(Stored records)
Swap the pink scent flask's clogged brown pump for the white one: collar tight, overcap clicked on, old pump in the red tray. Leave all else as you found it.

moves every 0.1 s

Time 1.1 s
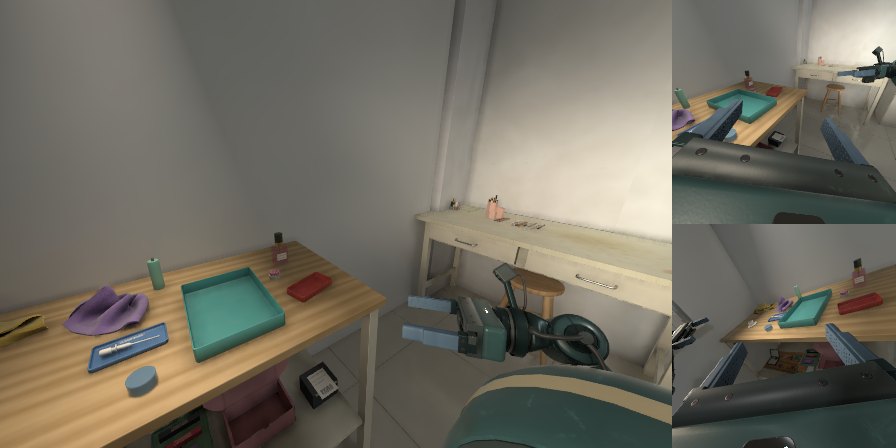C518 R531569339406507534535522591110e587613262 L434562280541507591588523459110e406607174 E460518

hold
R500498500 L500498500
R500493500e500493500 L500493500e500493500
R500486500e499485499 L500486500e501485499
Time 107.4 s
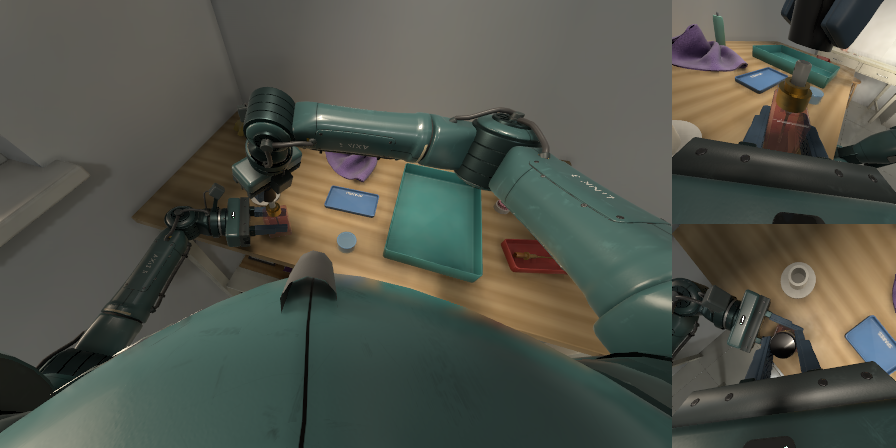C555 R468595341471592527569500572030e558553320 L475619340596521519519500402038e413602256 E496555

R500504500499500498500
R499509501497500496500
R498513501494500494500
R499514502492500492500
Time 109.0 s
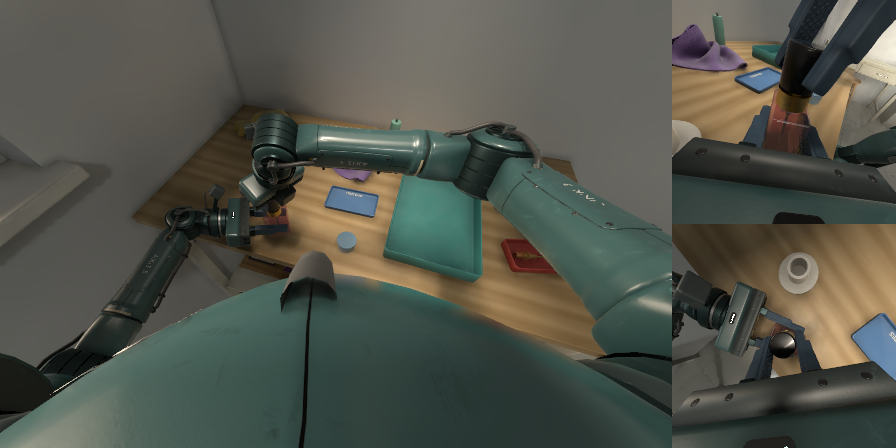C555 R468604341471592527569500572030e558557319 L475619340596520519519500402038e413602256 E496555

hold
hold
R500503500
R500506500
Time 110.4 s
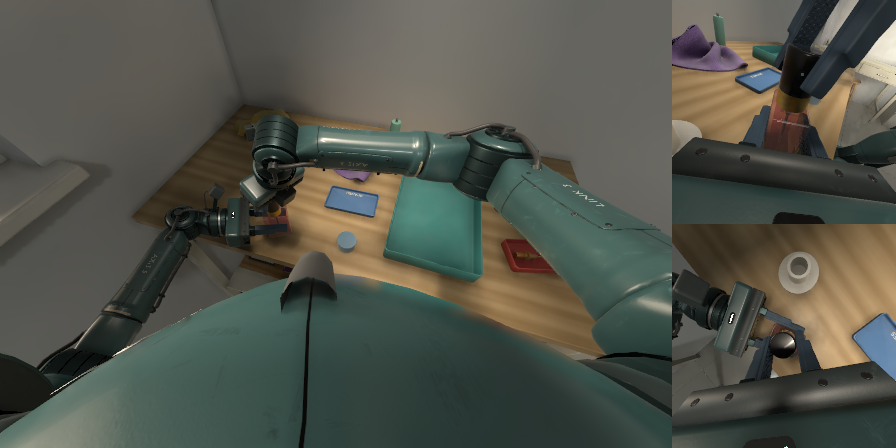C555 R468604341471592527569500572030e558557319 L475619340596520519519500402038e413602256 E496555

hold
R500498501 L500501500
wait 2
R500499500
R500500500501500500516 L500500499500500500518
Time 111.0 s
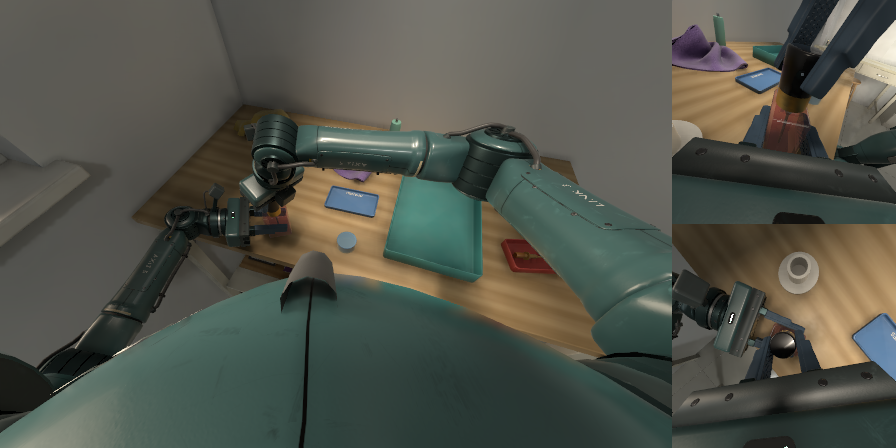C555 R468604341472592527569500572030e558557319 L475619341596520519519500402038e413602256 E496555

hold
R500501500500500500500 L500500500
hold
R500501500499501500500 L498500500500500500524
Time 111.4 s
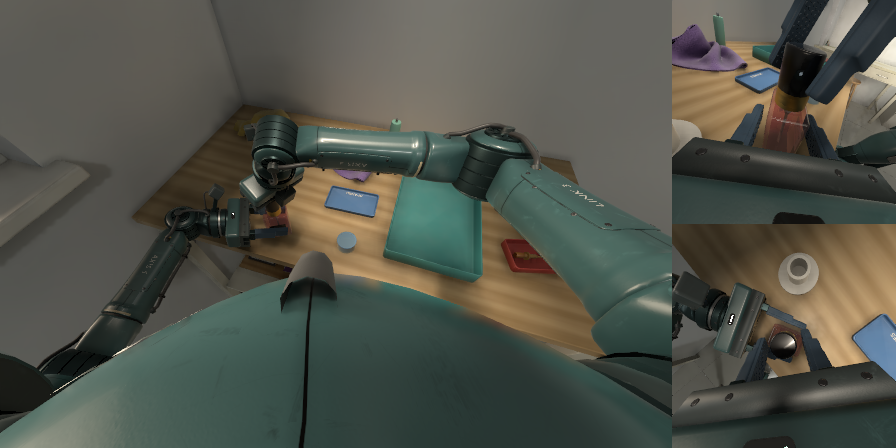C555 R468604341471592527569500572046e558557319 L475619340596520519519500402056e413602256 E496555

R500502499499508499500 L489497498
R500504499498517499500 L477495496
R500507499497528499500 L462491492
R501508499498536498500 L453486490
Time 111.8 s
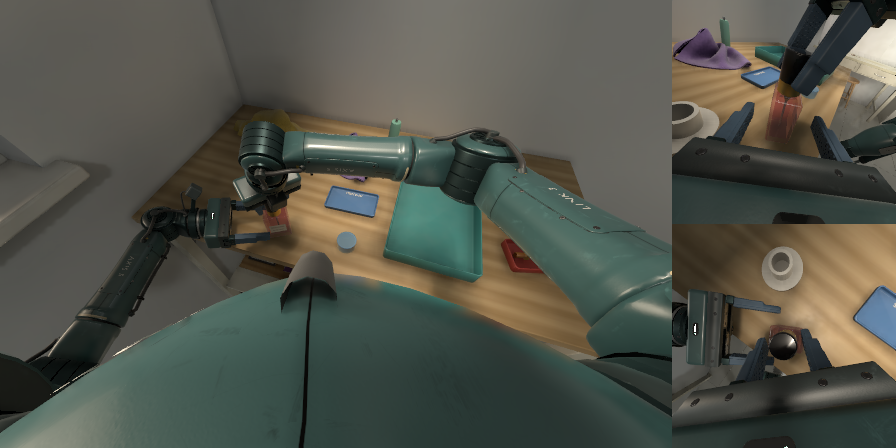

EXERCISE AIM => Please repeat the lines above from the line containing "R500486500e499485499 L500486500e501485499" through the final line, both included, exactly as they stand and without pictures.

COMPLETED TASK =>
R500486500e499485499 L500486500e501485499
Time 107.4 s
C555 R468595341471592527569500572030e558553320 L475619340596521519519500402038e413602256 E496555

R500504500499500498500
R499509501497500496500
R498513501494500494500
R499514502492500492500
Time 109.0 s
C555 R468604341471592527569500572030e558557319 L475619340596520519519500402038e413602256 E496555

hold
hold
R500503500
R500506500
Time 110.4 s
C555 R468604341471592527569500572030e558557319 L475619340596520519519500402038e413602256 E496555

hold
R500498501 L500501500
wait 2
R500499500
R500500500501500500516 L500500499500500500518
Time 111.0 s
C555 R468604341472592527569500572030e558557319 L475619341596520519519500402038e413602256 E496555

hold
R500501500500500500500 L500500500
hold
R500501500499501500500 L498500500500500500524
Time 111.4 s
C555 R468604341471592527569500572046e558557319 L475619340596520519519500402056e413602256 E496555

R500502499499508499500 L489497498
R500504499498517499500 L477495496
R500507499497528499500 L462491492
R501508499498536498500 L453486490
Time 111.8 s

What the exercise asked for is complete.